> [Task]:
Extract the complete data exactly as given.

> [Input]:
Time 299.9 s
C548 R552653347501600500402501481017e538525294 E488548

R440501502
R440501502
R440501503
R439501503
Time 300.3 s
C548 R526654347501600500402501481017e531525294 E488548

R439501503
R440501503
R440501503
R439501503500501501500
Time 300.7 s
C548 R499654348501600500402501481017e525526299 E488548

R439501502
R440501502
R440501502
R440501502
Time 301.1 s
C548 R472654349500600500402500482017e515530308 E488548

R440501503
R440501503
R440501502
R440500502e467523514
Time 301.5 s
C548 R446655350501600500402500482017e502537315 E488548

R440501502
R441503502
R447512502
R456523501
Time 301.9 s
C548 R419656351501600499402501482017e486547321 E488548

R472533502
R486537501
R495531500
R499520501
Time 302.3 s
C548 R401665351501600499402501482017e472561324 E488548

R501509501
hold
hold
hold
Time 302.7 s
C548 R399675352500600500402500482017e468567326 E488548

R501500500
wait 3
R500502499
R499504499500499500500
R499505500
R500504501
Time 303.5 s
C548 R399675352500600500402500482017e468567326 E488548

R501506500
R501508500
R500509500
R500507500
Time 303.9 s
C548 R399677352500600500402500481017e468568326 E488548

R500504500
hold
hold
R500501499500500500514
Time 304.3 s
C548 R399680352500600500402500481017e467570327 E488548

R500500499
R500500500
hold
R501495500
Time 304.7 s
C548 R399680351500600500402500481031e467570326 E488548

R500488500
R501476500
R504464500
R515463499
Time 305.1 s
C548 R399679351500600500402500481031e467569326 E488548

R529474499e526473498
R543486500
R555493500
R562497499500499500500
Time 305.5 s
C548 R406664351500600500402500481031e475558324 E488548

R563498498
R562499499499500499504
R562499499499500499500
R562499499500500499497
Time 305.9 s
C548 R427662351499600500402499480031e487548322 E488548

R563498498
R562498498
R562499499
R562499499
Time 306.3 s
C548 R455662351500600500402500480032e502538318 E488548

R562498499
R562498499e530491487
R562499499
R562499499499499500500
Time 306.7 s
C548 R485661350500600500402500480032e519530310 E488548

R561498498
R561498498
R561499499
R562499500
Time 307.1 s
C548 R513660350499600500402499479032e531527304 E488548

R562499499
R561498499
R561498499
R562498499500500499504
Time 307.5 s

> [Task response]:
Time 299.9 s
C548 R552653347501600500402501481017e538525294 E488548

R440501502
R440501502
R440501503
R439501503
Time 300.3 s
C548 R526654347501600500402501481017e531525294 E488548

R439501503
R440501503
R440501503
R439501503500501501500
Time 300.7 s
C548 R499654348501600500402501481017e525526299 E488548

R439501502
R440501502
R440501502
R440501502
Time 301.1 s
C548 R472654349500600500402500482017e515530308 E488548

R440501503
R440501503
R440501502
R440500502e467523514
Time 301.5 s
C548 R446655350501600500402500482017e502537315 E488548

R440501502
R441503502
R447512502
R456523501
Time 301.9 s
C548 R419656351501600499402501482017e486547321 E488548

R472533502
R486537501
R495531500
R499520501
Time 302.3 s
C548 R401665351501600499402501482017e472561324 E488548

R501509501
hold
hold
hold
Time 302.7 s
C548 R399675352500600500402500482017e468567326 E488548

R501500500
wait 3
R500502499
R499504499500499500500
R499505500
R500504501
Time 303.5 s
C548 R399675352500600500402500482017e468567326 E488548

R501506500
R501508500
R500509500
R500507500
Time 303.9 s
C548 R399677352500600500402500481017e468568326 E488548

R500504500
hold
hold
R500501499500500500514
Time 304.3 s
C548 R399680352500600500402500481017e467570327 E488548

R500500499
R500500500
hold
R501495500
Time 304.7 s
C548 R399680351500600500402500481031e467570326 E488548

R500488500
R501476500
R504464500
R515463499
Time 305.1 s
C548 R399679351500600500402500481031e467569326 E488548

R529474499e526473498
R543486500
R555493500
R562497499500499500500
Time 305.5 s
C548 R406664351500600500402500481031e475558324 E488548

R563498498
R562499499499500499504
R562499499499500499500
R562499499500500499497
Time 305.9 s
C548 R427662351499600500402499480031e487548322 E488548

R563498498
R562498498
R562499499
R562499499
Time 306.3 s
C548 R455662351500600500402500480032e502538318 E488548

R562498499
R562498499e530491487
R562499499
R562499499499499500500
Time 306.7 s
C548 R485661350500600500402500480032e519530310 E488548

R561498498
R561498498
R561499499
R562499500
Time 307.1 s
C548 R513660350499600500402499479032e531527304 E488548

R562499499
R561498499
R561498499
R562498499500500499504
Time 307.5 s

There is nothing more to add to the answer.